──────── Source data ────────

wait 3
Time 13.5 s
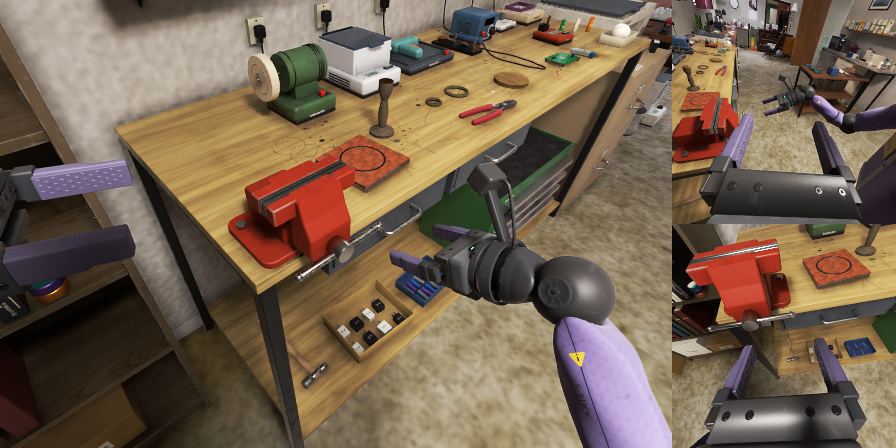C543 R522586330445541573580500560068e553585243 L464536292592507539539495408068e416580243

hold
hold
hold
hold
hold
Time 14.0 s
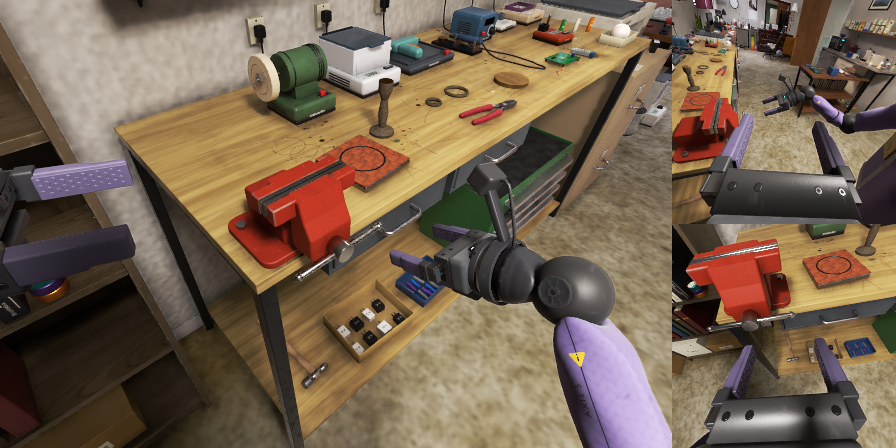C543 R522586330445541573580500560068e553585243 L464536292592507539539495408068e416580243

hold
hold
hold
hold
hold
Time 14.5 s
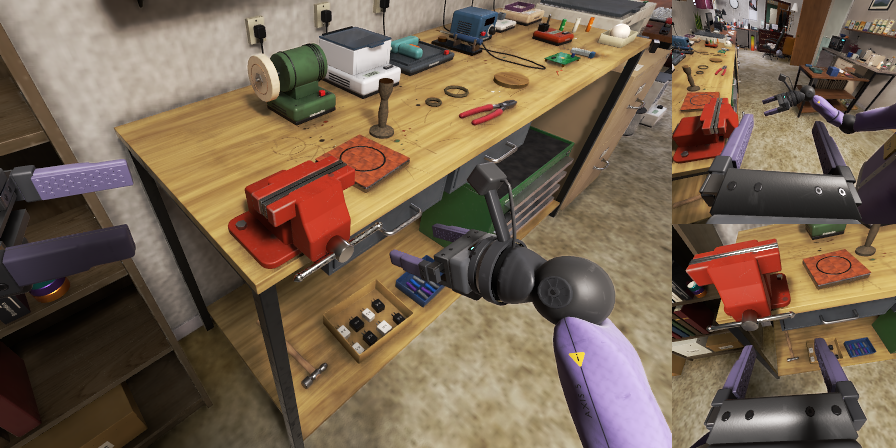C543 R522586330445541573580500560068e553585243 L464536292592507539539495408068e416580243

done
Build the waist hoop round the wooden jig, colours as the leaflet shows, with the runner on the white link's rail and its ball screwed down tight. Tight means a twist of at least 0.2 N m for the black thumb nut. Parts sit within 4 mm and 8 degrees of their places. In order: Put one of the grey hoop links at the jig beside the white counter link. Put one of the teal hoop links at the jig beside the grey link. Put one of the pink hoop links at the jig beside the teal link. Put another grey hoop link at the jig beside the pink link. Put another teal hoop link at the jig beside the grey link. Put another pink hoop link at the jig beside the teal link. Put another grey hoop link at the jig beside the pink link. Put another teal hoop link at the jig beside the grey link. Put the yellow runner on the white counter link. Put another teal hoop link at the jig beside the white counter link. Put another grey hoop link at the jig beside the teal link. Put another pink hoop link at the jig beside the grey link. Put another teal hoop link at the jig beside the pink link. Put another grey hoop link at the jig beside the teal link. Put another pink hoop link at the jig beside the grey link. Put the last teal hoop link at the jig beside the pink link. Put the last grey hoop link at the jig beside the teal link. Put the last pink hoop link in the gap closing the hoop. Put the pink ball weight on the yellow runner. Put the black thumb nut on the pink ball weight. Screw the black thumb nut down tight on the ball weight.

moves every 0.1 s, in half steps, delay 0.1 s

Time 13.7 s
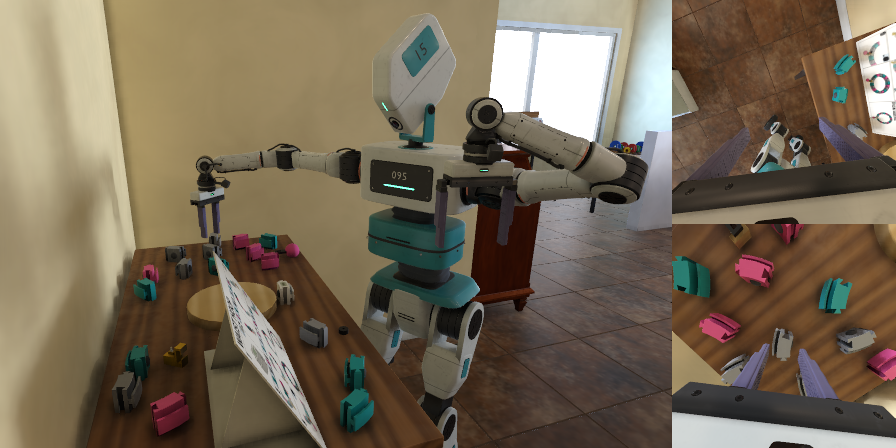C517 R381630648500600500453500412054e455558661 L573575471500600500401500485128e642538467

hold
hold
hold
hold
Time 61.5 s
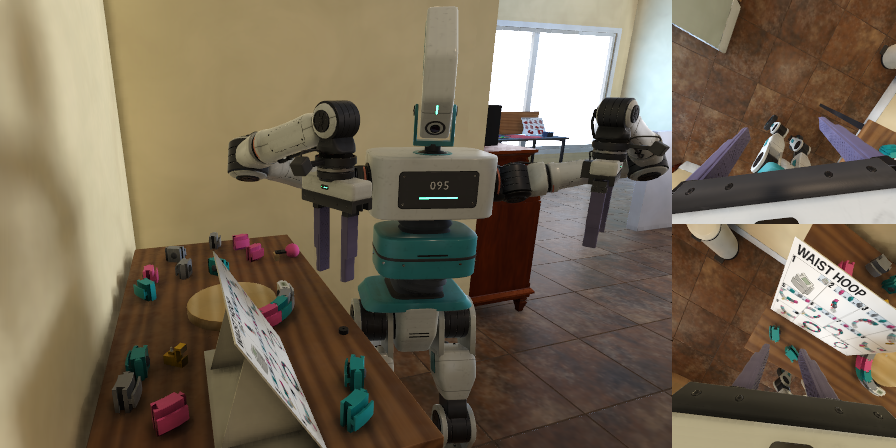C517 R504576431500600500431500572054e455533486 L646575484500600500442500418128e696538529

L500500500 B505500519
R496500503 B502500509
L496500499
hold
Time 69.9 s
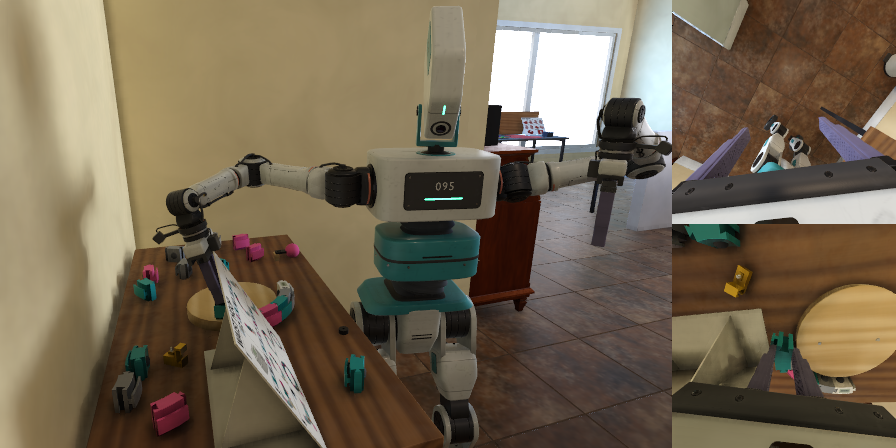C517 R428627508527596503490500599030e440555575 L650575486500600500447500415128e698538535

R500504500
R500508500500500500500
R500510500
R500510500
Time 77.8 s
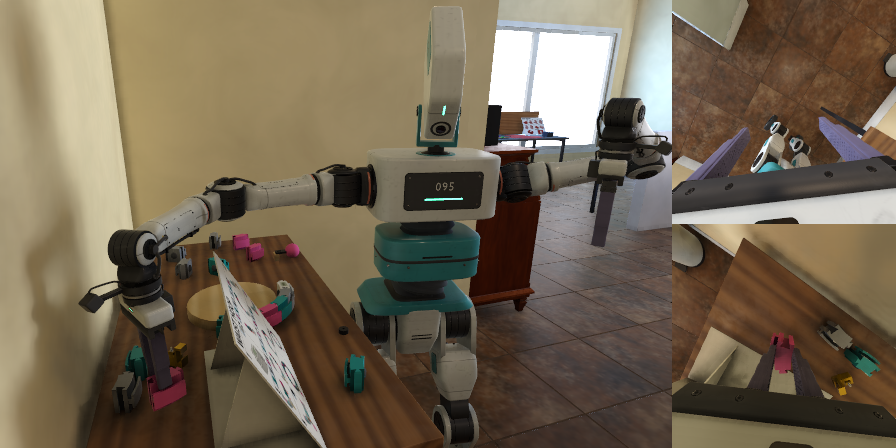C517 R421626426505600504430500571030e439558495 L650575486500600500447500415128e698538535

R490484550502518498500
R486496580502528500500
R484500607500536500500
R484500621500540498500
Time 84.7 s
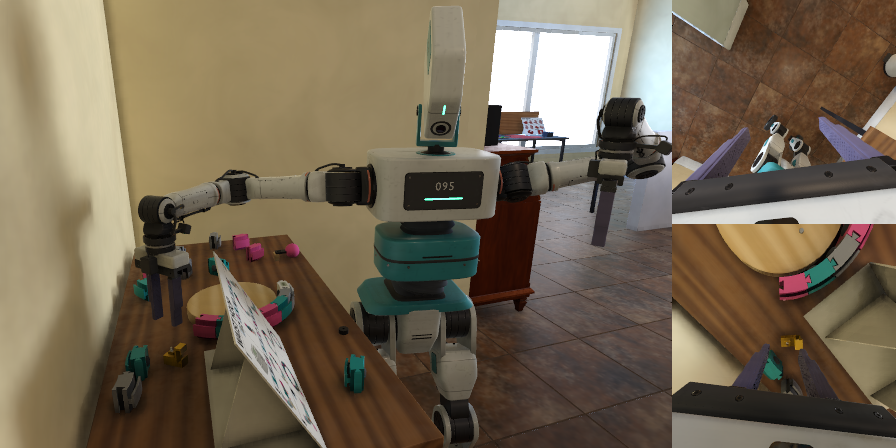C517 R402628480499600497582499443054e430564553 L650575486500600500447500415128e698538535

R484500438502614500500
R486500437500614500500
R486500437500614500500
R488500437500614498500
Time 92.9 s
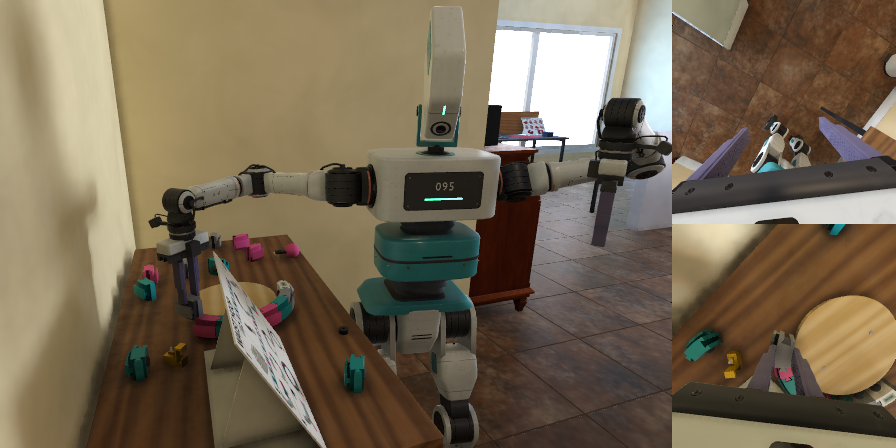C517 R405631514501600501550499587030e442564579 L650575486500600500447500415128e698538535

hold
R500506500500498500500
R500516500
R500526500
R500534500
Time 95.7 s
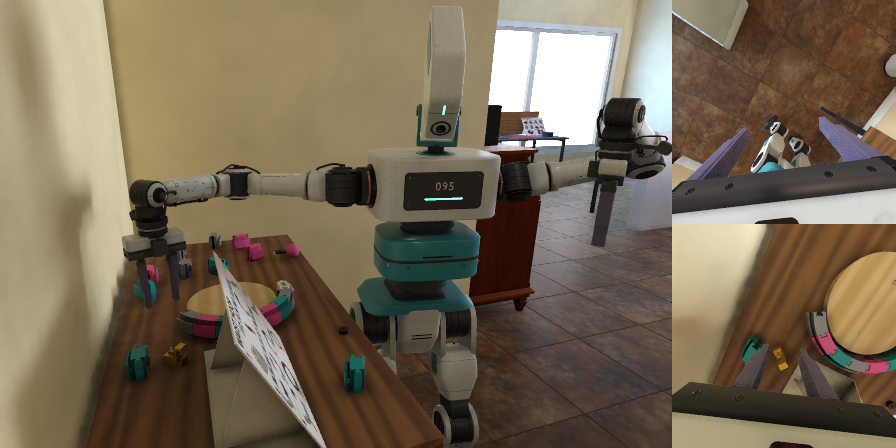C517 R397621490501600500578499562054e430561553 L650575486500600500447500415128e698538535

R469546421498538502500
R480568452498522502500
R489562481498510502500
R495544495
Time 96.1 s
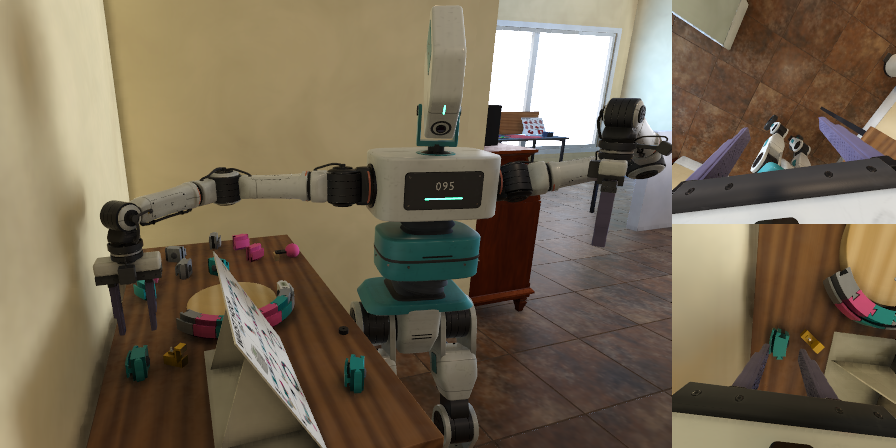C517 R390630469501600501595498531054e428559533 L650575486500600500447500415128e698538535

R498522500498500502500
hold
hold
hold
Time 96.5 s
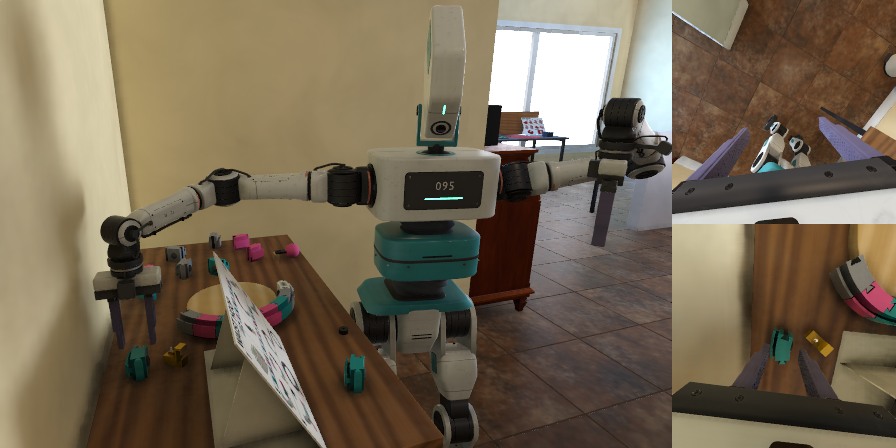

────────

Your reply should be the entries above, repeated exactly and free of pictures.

wait 3
Time 13.5 s
C543 R522586330445541573580500560068e553585243 L464536292592507539539495408068e416580243

hold
hold
hold
hold
hold
Time 14.0 s
C543 R522586330445541573580500560068e553585243 L464536292592507539539495408068e416580243

hold
hold
hold
hold
hold
Time 14.5 s
C543 R522586330445541573580500560068e553585243 L464536292592507539539495408068e416580243

done
Build the waist hoop round the wooden jig, colours as the leaflet shows, with the runner on the white link's rail and its ball screwed down tight. Tight means a twist of at least 0.2 N m for the black thumb nut. Parts sit within 4 mm and 8 degrees of their places. In order: Put one of the grey hoop links at the jig beside the white counter link. Put one of the teal hoop links at the jig beside the grey link. Put one of the pink hoop links at the jig beside the teal link. Put another grey hoop link at the jig beside the pink link. Put another teal hoop link at the jig beside the grey link. Put another pink hoop link at the jig beside the teal link. Put another grey hoop link at the jig beside the pink link. Put another teal hoop link at the jig beside the grey link. Put the yellow runner on the white counter link. Put another teal hoop link at the jig beside the white counter link. Put another grey hoop link at the jig beside the teal link. Put another pink hoop link at the jig beside the grey link. Put another teal hoop link at the jig beside the pink link. Put another grey hoop link at the jig beside the teal link. Put another pink hoop link at the jig beside the grey link. Put the last teal hoop link at the jig beside the pink link. Put the last grey hoop link at the jig beside the teal link. Put the last pink hoop link in the gap closing the hoop. Put the pink ball weight on the yellow runner. Put the black thumb nut on the pink ball weight. Screw the black thumb nut down tight on the ball weight.

moves every 0.1 s, in half steps, delay 0.1 s

Time 13.7 s
C517 R381630648500600500453500412054e455558661 L573575471500600500401500485128e642538467

hold
hold
hold
hold
Time 61.5 s
C517 R504576431500600500431500572054e455533486 L646575484500600500442500418128e696538529

L500500500 B505500519
R496500503 B502500509
L496500499
hold
Time 69.9 s
C517 R428627508527596503490500599030e440555575 L650575486500600500447500415128e698538535

R500504500
R500508500500500500500
R500510500
R500510500
Time 77.8 s
C517 R421626426505600504430500571030e439558495 L650575486500600500447500415128e698538535

R490484550502518498500
R486496580502528500500
R484500607500536500500
R484500621500540498500
Time 84.7 s
C517 R402628480499600497582499443054e430564553 L650575486500600500447500415128e698538535

R484500438502614500500
R486500437500614500500
R486500437500614500500
R488500437500614498500
Time 92.9 s
C517 R405631514501600501550499587030e442564579 L650575486500600500447500415128e698538535

hold
R500506500500498500500
R500516500
R500526500
R500534500
Time 95.7 s
C517 R397621490501600500578499562054e430561553 L650575486500600500447500415128e698538535

R469546421498538502500
R480568452498522502500
R489562481498510502500
R495544495
Time 96.1 s
C517 R390630469501600501595498531054e428559533 L650575486500600500447500415128e698538535

R498522500498500502500
hold
hold
hold
Time 96.5 s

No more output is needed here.